Thermodynamics: Conservation of energy problem

[lwelch70]

Homework Statement

A closed system initially at rest on the surface of the Earth undergoes a process for which there is a net energy transfer to the system by work of 200 Btu. During the process, there is a net heat transfer from the system of 30 Btu. At the end of the process, the system has velocity of 200 ft/sec at an elevation of 200 ft. The mass of the system is 50lb and the local acceleration due to gravity is 32 ft/s². Determine the change in internal energy of the system for this process, in Btu.

Homework Equations

\DeltaE = \DeltaU + \DeltaKE + \Delta PE

The Attempt at a Solution

So I understand that the system initially has 200 Btu transferred to it. And 30 Btu taken away from the heat.

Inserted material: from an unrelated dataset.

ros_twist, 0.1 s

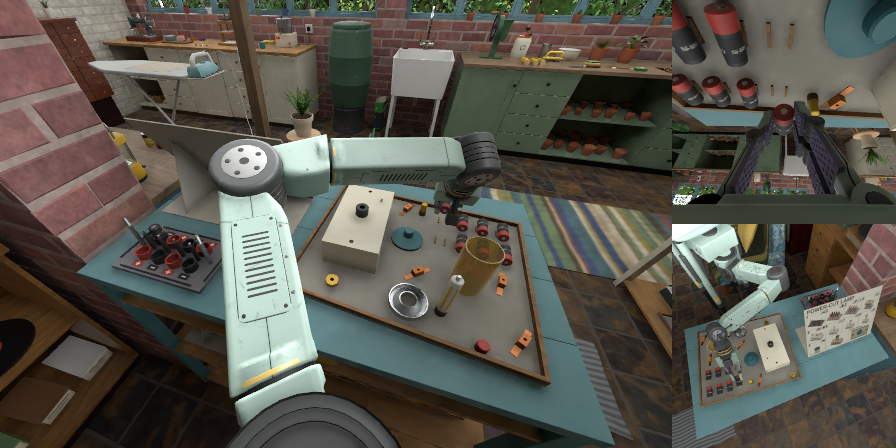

So my understanding of that is that \DeltaE is equal to 170 Btu. Correct?

In calculating the \DeltaKE, all I see is that initially it is 0, and after it is 1/2mv². This gives my units in \frac{lbft^2}{s^2}

How do I get this in Btu? I'm not very good with units.

Also, would I include \DeltaPE since the system is moving at the end of process?

 

[lwelch70]

Anyone?

 

[lwelch70]

No help?

 

[hcelik]

Maybe this can help you;

Btu / lbm = 25,037 ft2 / s2

or you can also use any conversation software/website from pound force to btu.

 

[rude man]

I think everything you've written is good. Yes, the increase in potential energy must be included in your equation.

I also don't like dealing in the British units system. It doesn't help that there are more than one of them - BG and EE and god knows what else (see link below). The thing you need is converting BTU to ft-pounds: •1 Btu (British thermal unit) = 778.3 ft-lb. Now everything is in pounds of mass, pounds of force, feet and seconds. In this case I suppose we're dealing with the EE system since mass is given in pounds, not slugs. So 1 lb of force = 1 lb of mass * 32.2 ft/sec2. The last number is of course g, the acceleration of gravity, which everybody but the Brits know as 9.81 m/sec2. :-)

Actually, there IS a similar confusion with folks using kg - they use kg to mean both force and mass, exactly analogous to the misuse of pounds. Scientists of course avoid using kg for force or weight, using Newtons instead.


http://www.engineeringtoolbox.com/mass-weight-d_589.html